Zk | dramagogues-part-1

I’ve been tiptoeing around this subject for a while now. It’s one of those topics that is both a pretty big deal and should be talked about, as well as one that is pretty divisive and some people could be tetchy about. My big worry in bringing it up I not that I’ll open a discussion on the topic, because that’s what I want to do. Rather, I worry that any discussion that does happen would be more inflammatory than anything. It’s one of those topics that a lot of people seem to agree on, but not agree on why, and it’s difficult to describe in words in any event. So I’m going to do the band-aid thing here and just say it all at once: either furries are more dramatic people than other groups, or they think they are, and either concept is fraught with implications and certainly worth exploring, given how much time and energy the fandom seems to put into its drama.

There is no metric of drama. It’s a hard thing to gaugeand an even harder thing to gauge objectively. To say that furry is more dramatic than other groups, or more dramatic than life in general or simply the non-furry portion is a hard statement to back up. Is the drama more intense or less? Does it happen more frequently or less frequently? Is it more or less legitimate? Or important? Rooted in reality? That there are even so many questions in the second paragraph of a write-up on the subject bodes ill for saying, definitively, whether or not furry is more dramatic. Instead of trying to determine one way or another on the issue, I think it would be best to explore why this either may be the case or at least why many of us believe it is.
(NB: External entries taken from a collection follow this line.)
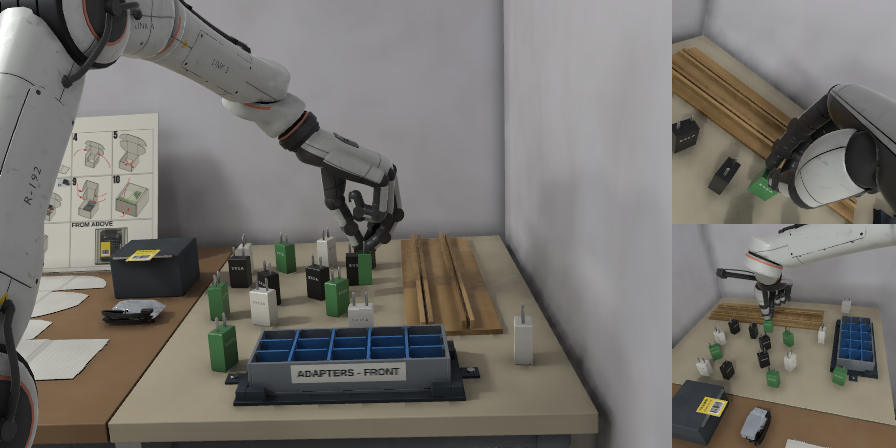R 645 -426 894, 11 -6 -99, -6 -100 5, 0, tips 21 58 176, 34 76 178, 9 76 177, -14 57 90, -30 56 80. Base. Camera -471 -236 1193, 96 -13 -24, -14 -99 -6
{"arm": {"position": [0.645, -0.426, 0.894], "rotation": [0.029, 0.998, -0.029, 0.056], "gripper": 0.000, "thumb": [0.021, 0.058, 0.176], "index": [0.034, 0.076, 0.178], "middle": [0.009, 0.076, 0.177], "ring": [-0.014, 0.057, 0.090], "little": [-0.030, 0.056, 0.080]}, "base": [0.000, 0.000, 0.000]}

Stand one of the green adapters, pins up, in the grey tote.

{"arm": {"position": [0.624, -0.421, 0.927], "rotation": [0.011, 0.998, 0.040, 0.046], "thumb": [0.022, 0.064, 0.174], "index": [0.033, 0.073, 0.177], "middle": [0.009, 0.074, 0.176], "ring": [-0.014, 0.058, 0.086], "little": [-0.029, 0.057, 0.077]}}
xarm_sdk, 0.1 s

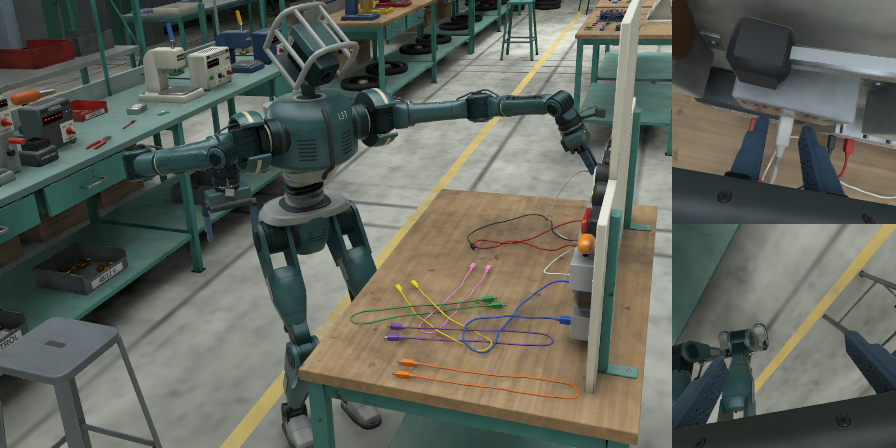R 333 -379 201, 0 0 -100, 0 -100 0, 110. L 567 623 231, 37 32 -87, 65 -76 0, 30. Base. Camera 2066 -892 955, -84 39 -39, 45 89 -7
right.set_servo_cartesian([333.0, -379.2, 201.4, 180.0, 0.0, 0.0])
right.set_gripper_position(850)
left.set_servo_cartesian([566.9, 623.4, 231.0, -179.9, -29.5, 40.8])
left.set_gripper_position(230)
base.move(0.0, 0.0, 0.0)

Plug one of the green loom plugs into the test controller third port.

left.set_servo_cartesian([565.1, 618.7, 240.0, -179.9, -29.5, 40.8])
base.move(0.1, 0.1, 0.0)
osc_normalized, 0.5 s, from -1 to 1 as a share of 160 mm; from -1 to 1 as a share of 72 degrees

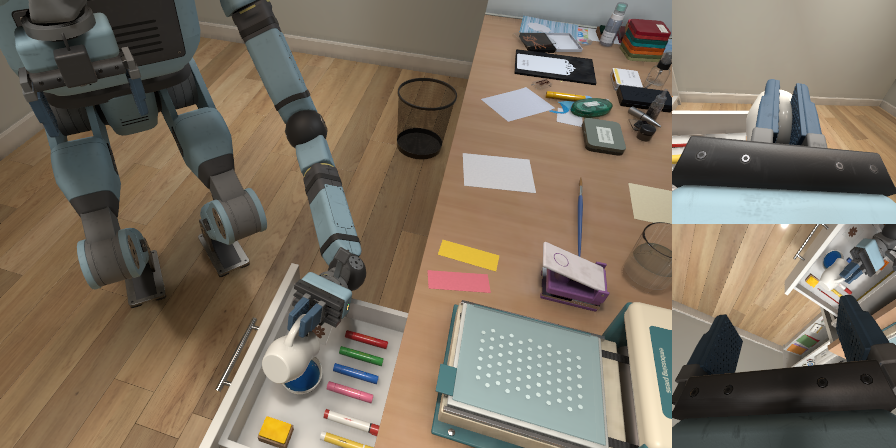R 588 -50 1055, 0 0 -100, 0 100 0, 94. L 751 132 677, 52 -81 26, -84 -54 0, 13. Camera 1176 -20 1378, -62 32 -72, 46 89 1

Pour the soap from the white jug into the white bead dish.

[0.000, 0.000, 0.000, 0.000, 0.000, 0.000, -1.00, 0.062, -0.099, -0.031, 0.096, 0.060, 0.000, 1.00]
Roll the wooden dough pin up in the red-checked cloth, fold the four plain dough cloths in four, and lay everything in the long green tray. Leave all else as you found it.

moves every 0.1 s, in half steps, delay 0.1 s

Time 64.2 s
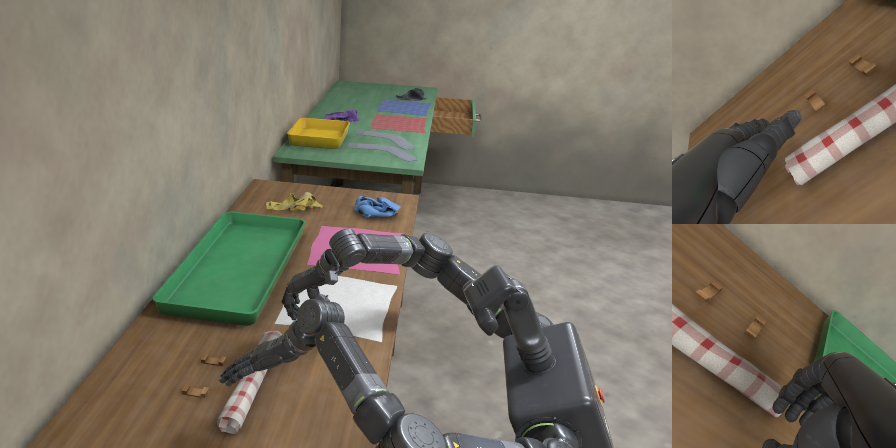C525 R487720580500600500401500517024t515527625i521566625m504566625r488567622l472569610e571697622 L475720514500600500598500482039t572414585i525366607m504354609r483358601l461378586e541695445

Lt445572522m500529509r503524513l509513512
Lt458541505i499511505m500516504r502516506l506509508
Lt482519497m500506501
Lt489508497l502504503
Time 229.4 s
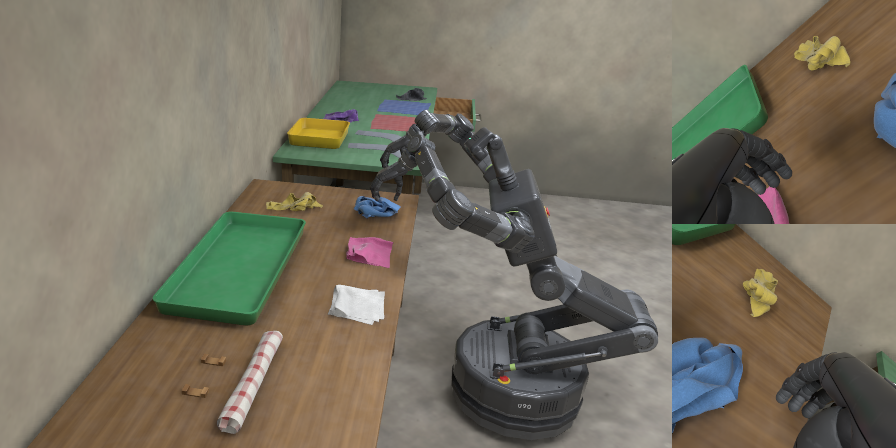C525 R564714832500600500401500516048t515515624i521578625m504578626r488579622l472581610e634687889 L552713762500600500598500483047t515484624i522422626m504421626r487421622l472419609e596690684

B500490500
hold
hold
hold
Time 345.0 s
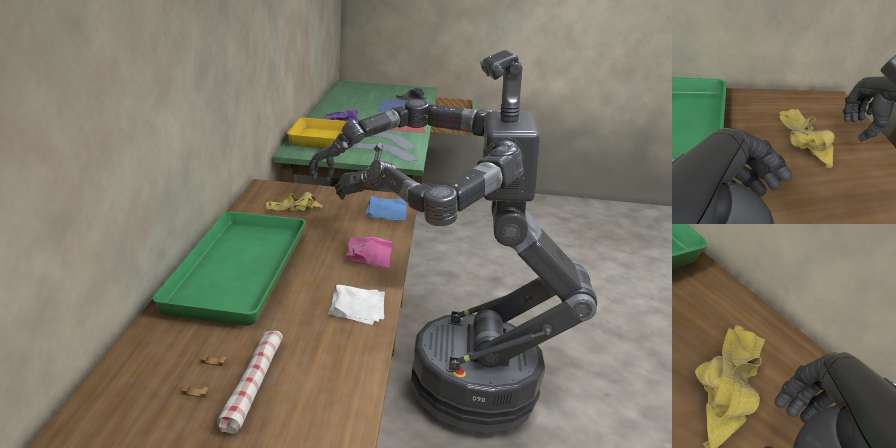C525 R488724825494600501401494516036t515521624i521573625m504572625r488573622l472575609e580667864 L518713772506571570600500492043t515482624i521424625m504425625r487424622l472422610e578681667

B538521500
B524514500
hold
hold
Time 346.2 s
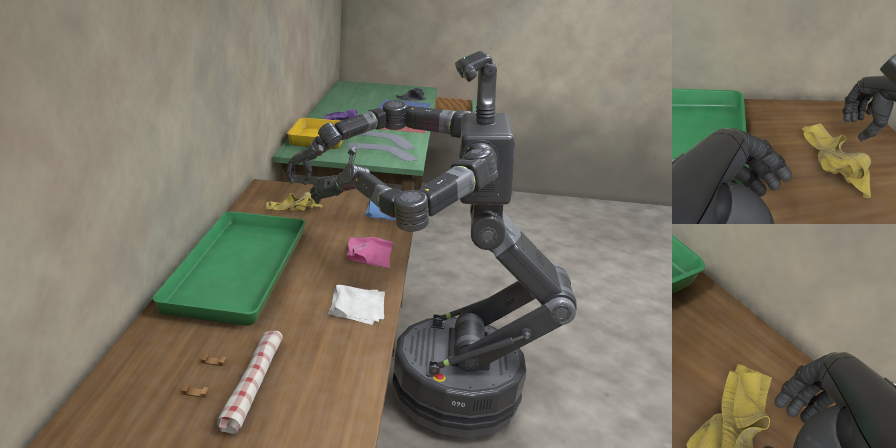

I asked this as a quick poll on twitter a while back, so I’m going to structure the first two parts of this article around the responses I received to the two parts of the question that I posted, starting with one of my own views, while the third portion will be more about the duration of dramatic events in the fandom, with potential future exploration down the line.

Let me begin with some of the thoughts that have been going through my own mind as I work through these articles. I think that one of the biggest issues I’ve seen behind the drama, at least that which I’ve been party to or part of, is that furry is larger and more diverse than we expect it to be. We, as a community, share a strong common bond in our shared interests. We have our unique ways of interacting with each other, our unique modes of expression, and our unique concept of character. We have gotten so good at dealing with what we have and how that works within our subculture, that I think we believe our group is more self-similar than it really is. With our strong connection, it’s easy for us to expect that those around us will share more than just our interests and some of our mannerisms, that they will also share our opinions and our eccentricities.

Part of why I started to see this was due to the fact tht many conciliatory efforts that I saw being made publicly were posited as diplomatic ways of informing one on how to interact with others. However, many of these efforts come off more as ways to successfully interact with whichever party posited them. That is, the one who attempted to solve the problem did so by assuming the embroiled parties (even if they were one themselves) saw things the same way that they did. While it may seem like we’re a collection of mostly canids and there is a lot of self-similarity in character creation and our shared interests, we’re just not that much alike.

In other instances, however, it appears that furry is smaller than we want to think. We want the fandom to be large enough to accommodate every aspect of ourselves, and we want that to include a group of friends who share the same experiences. Furry just isn’t big enough for that, though. There are going to be clashes here and there in everything from names to interests. I ran into the name problem, myself, years go. When I started into the fandom, I went by Ranna, which was a name I had stolen from a book (and that’s why I rarely go by that name anymore). Of course, the minute I tried to sign up for SPR using that name, I was rejected due to there already being one there. Same for Tapestries - a different Ranna, in fact.

In the long run, I really shouldn’t have been surprised that I ran into other “Ranna”s out there. We all wanted to be sure in our own little parts of the fandom, though, and so actually running into someone with the same name was a bit of a shock. The fandom just wasn’t big enough to hold that, though, and so we run into all these instances of people knowing friends we thought they would never know, and we find out that those friends maybe know much mores about us and our relationships than we had previously thought - this was something that happened to be twice within the past few weeks, actually: a friend I had known for a while under a different name didn’t know that I wrote for [adjective][species].

The drama, here, comes perhaps from the fact that it’s easier to speak about other groups of friends within our groups of friends. It’s easy for me to talk about drama at work when I get home and, with a filter in place of course, vice versa. Similarly, it’s easy for me to ramble on about some of the goings on in my offline life to my online friends, but things get difficult when it turns out that someone I talk to online knows more about the relationships than I had thought. This is another downside of our heavy interaction on the Internet: it’s so easy to say something to one group of friends and a different, perhaps contradictory thing to another group that could spark some strife when the information is shared between the groups. Enough from me, though, on to what others have to say.

Minority identity acts as a force multiplier on social dynamics. In-feuds carry the implicit baggage of membership.